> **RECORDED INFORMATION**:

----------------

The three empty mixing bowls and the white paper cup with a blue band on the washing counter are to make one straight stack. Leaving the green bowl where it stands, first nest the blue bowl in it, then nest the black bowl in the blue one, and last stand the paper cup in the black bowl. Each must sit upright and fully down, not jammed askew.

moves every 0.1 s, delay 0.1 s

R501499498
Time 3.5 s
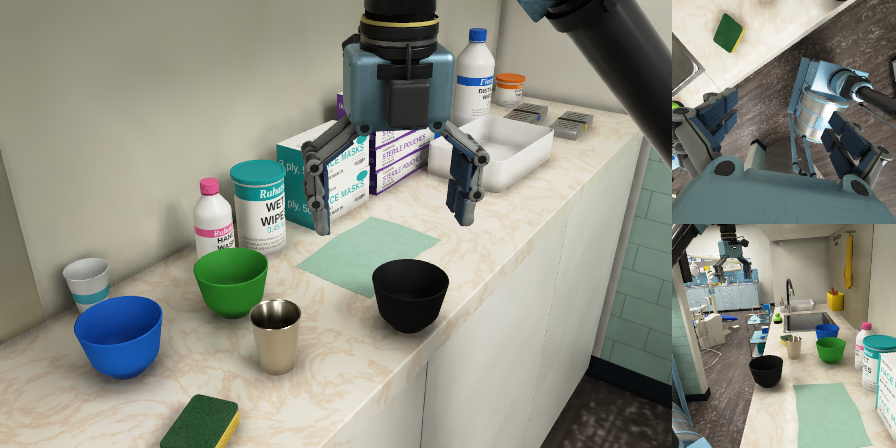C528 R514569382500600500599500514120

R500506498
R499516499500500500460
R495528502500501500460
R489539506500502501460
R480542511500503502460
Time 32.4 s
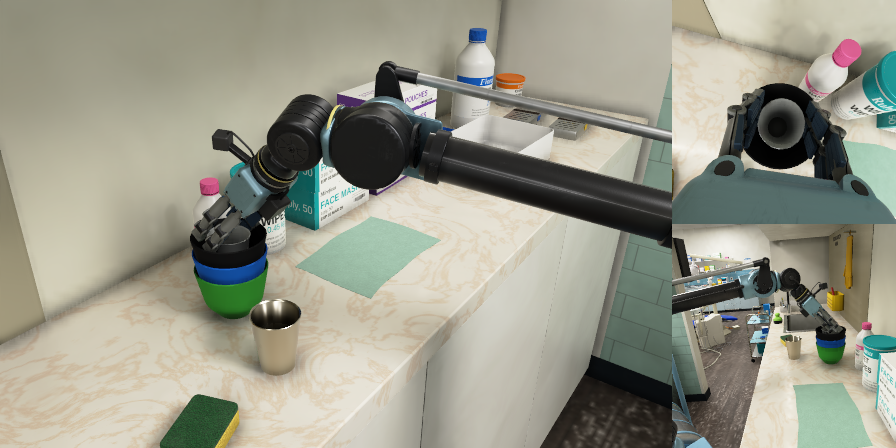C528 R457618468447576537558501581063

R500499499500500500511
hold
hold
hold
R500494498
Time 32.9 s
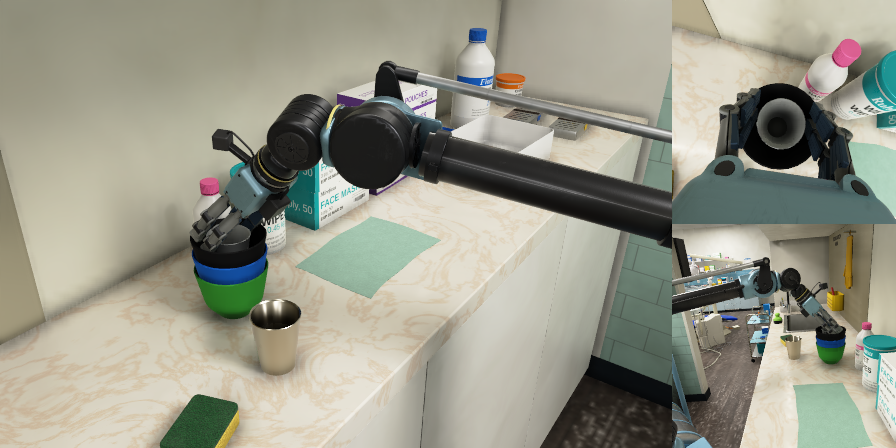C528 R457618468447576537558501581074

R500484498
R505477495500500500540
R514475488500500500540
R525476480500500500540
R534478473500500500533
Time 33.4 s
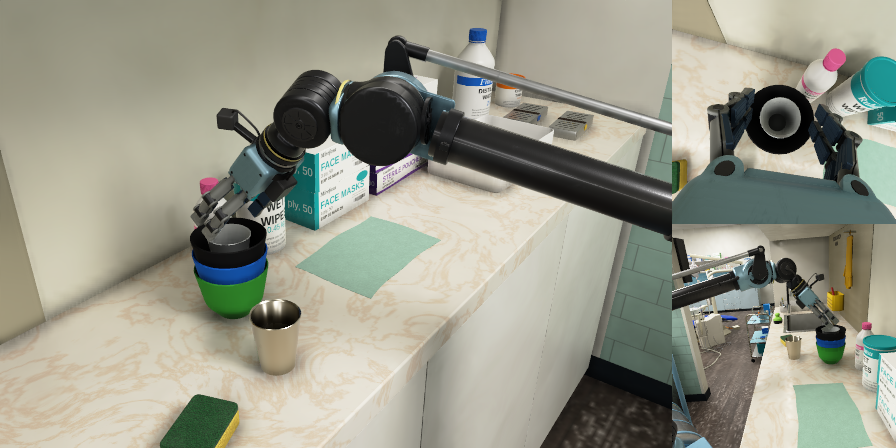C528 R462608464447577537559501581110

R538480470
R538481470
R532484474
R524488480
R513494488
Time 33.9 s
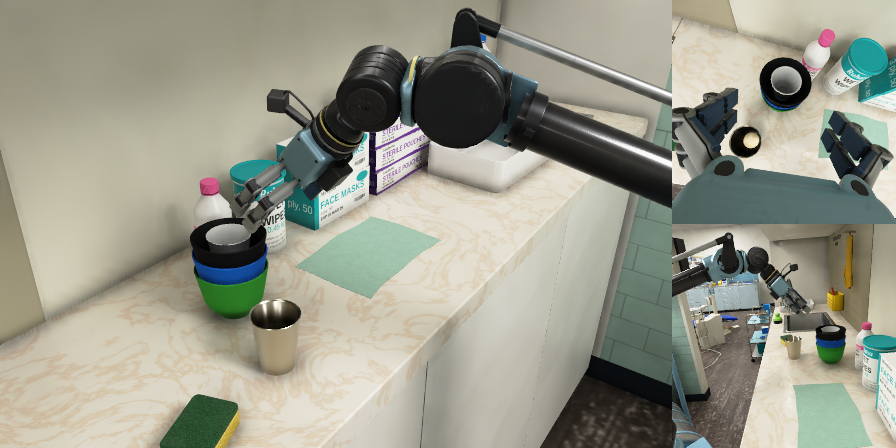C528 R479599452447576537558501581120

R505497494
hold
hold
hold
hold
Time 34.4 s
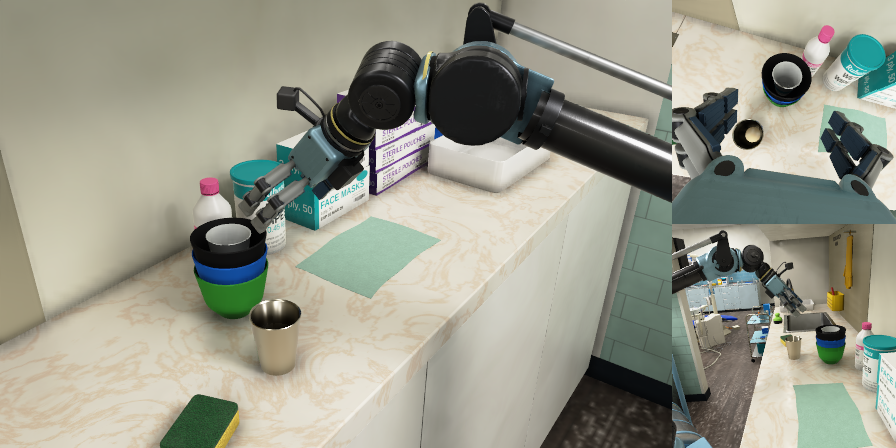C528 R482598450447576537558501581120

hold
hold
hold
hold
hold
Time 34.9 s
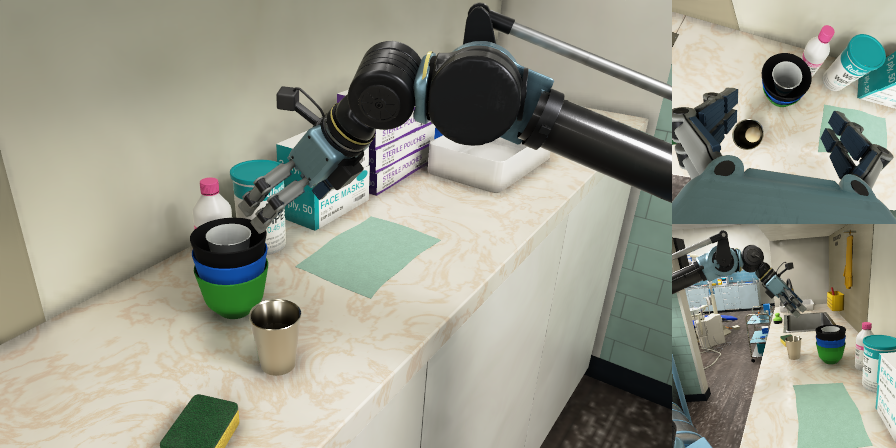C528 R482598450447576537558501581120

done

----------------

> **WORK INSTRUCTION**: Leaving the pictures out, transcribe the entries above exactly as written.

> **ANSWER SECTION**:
The three empty mixing bowls and the white paper cup with a blue band on the washing counter are to make one straight stack. Leaving the green bowl where it stands, first nest the blue bowl in it, then nest the black bowl in the blue one, and last stand the paper cup in the black bowl. Each must sit upright and fully down, not jammed askew.

moves every 0.1 s, delay 0.1 s

R501499498
Time 3.5 s
C528 R514569382500600500599500514120

R500506498
R499516499500500500460
R495528502500501500460
R489539506500502501460
R480542511500503502460
Time 32.4 s
C528 R457618468447576537558501581063

R500499499500500500511
hold
hold
hold
R500494498
Time 32.9 s
C528 R457618468447576537558501581074

R500484498
R505477495500500500540
R514475488500500500540
R525476480500500500540
R534478473500500500533
Time 33.4 s
C528 R462608464447577537559501581110

R538480470
R538481470
R532484474
R524488480
R513494488
Time 33.9 s
C528 R479599452447576537558501581120

R505497494
hold
hold
hold
hold
Time 34.4 s
C528 R482598450447576537558501581120

hold
hold
hold
hold
hold
Time 34.9 s
C528 R482598450447576537558501581120

done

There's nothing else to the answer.